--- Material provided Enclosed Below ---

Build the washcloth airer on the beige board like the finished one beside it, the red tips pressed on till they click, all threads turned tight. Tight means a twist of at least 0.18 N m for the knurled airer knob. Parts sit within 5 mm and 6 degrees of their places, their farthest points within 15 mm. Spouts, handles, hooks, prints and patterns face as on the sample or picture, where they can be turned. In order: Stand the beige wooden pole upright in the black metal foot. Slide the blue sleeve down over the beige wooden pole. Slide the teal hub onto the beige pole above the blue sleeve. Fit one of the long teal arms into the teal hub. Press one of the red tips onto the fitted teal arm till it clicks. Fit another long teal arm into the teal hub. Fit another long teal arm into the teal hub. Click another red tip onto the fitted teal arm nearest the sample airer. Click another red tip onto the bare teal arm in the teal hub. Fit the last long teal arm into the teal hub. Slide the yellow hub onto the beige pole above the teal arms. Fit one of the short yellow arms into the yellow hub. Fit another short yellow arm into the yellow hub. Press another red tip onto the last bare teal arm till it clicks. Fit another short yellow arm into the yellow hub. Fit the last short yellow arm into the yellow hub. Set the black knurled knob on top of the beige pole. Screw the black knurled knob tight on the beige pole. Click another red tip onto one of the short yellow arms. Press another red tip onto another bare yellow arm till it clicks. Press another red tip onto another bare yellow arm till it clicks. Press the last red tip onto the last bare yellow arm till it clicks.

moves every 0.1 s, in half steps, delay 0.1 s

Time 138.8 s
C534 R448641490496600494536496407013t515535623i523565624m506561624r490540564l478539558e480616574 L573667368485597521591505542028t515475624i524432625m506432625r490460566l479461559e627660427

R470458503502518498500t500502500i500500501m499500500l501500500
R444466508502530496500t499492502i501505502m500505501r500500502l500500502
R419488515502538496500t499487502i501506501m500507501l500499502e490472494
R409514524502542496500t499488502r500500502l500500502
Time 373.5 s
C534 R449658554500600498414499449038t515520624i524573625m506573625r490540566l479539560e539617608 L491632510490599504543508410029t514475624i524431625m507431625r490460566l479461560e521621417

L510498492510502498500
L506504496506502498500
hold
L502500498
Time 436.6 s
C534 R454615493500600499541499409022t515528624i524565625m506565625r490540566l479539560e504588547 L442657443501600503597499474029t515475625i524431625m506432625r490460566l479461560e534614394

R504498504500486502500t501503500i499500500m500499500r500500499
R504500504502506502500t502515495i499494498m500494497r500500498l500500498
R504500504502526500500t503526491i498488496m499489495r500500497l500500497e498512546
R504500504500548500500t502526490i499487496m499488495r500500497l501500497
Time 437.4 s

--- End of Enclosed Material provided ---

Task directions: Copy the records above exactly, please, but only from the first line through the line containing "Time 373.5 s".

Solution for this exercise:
Build the washcloth airer on the beige board like the finished one beside it, the red tips pressed on till they click, all threads turned tight. Tight means a twist of at least 0.18 N m for the knurled airer knob. Parts sit within 5 mm and 6 degrees of their places, their farthest points within 15 mm. Spouts, handles, hooks, prints and patterns face as on the sample or picture, where they can be turned. In order: Stand the beige wooden pole upright in the black metal foot. Slide the blue sleeve down over the beige wooden pole. Slide the teal hub onto the beige pole above the blue sleeve. Fit one of the long teal arms into the teal hub. Press one of the red tips onto the fitted teal arm till it clicks. Fit another long teal arm into the teal hub. Fit another long teal arm into the teal hub. Click another red tip onto the fitted teal arm nearest the sample airer. Click another red tip onto the bare teal arm in the teal hub. Fit the last long teal arm into the teal hub. Slide the yellow hub onto the beige pole above the teal arms. Fit one of the short yellow arms into the yellow hub. Fit another short yellow arm into the yellow hub. Press another red tip onto the last bare teal arm till it clicks. Fit another short yellow arm into the yellow hub. Fit the last short yellow arm into the yellow hub. Set the black knurled knob on top of the beige pole. Screw the black knurled knob tight on the beige pole. Click another red tip onto one of the short yellow arms. Press another red tip onto another bare yellow arm till it clicks. Press another red tip onto another bare yellow arm till it clicks. Press the last red tip onto the last bare yellow arm till it clicks.

moves every 0.1 s, in half steps, delay 0.1 s

Time 138.8 s
C534 R448641490496600494536496407013t515535623i523565624m506561624r490540564l478539558e480616574 L573667368485597521591505542028t515475624i524432625m506432625r490460566l479461559e627660427

R470458503502518498500t500502500i500500501m499500500l501500500
R444466508502530496500t499492502i501505502m500505501r500500502l500500502
R419488515502538496500t499487502i501506501m500507501l500499502e490472494
R409514524502542496500t499488502r500500502l500500502
Time 373.5 s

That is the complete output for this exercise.